= Point–line–plane postulate =

In geometry, the point–line–plane postulate is a collection of assumptions (axioms) that can be used in a set of postulates for Euclidean geometry in two (plane geometry), three (solid geometry) or more dimensions.

==Assumptions==
The following are the assumptions of the point-line-plane postulate:
- Unique line assumption. There is exactly one line passing through two distinct points.
- Number line assumption. Every line is a set of points which can be put into a one-to-one correspondence with the real numbers. Any point can correspond with 0 (zero) and any other point can correspond with 1 (one).
- Dimension assumption. Given a line in a plane, there exists at least one point in the plane that is not on the line. Given a plane in space, there exists at least one point in space that is not in the plane.
- Flat plane assumption. If two points lie in a plane, the line containing them lies in the plane.
- Unique plane assumption. Through three non-collinear points, there is exactly one plane.
- Intersecting planes assumption. If two different planes have a point in common, then their intersection is a line.
The first three assumptions of the postulate, as given above, are used in the axiomatic formulation of the Euclidean plane in the secondary school geometry curriculum of the University of Chicago School Mathematics Project (UCSMP).

==History==

The axiomatic foundation of Euclidean geometry can be dated back to the books known as Euclid's Elements (circa 300 B.C.). These five initial axioms (called postulates by the ancient Greeks) are not sufficient to establish Euclidean geometry. Many mathematicians have produced complete sets of axioms which do establish Euclidean geometry. One of the most notable of these is due to Hilbert who created a system in the same style as Euclid. Unfortunately, Hilbert's system requires 21 axioms. Other systems have used fewer (but different) axioms. The most appealing of these, from the viewpoint of having the fewest axioms, is due to G.D. Birkhoff (1932) which has only four axioms.

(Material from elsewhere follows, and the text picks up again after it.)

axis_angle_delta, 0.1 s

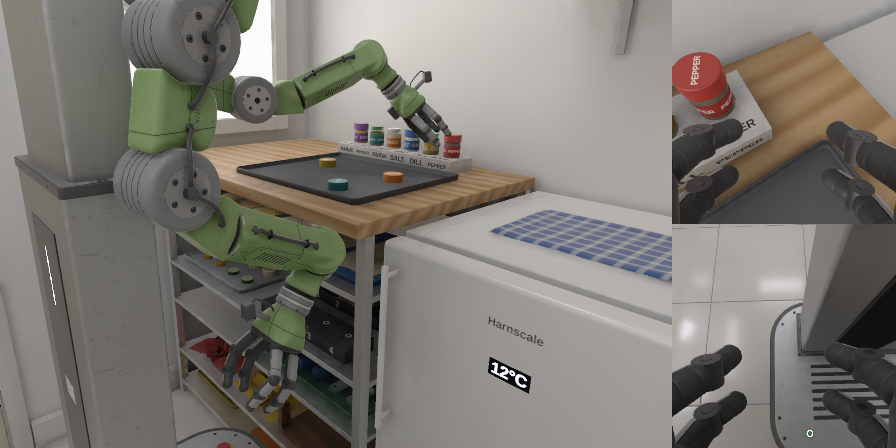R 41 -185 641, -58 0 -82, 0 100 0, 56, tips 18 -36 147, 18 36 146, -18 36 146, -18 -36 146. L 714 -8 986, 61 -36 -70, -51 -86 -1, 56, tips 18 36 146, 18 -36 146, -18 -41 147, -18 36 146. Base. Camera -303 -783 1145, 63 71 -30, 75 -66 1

These four are: the Unique line assumption (which was called the Point-Line Postulate by Birkhoff), the Number line assumption, the Protractor postulate (to permit the measurement of angles) and an axiom that is equivalent to Playfair's axiom (or the parallel postulate). For pedagogical reasons, a short list of axioms is not desirable and starting with the New math curricula of the 1960s, the number of axioms found in high school level textbooks has increased to levels that even exceed Hilbert's system.